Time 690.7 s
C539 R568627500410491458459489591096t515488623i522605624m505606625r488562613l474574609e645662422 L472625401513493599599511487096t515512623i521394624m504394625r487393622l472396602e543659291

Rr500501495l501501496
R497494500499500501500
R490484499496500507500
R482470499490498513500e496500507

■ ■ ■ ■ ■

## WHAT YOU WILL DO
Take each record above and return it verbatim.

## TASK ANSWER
Time 690.7 s
C539 R568627500410491458459489591096t515488623i522605624m505606625r488562613l474574609e645662422 L472625401513493599599511487096t515512623i521394624m504394625r487393622l472396602e543659291

Rr500501495l501501496
R497494500499500501500
R490484499496500507500
R482470499490498513500e496500507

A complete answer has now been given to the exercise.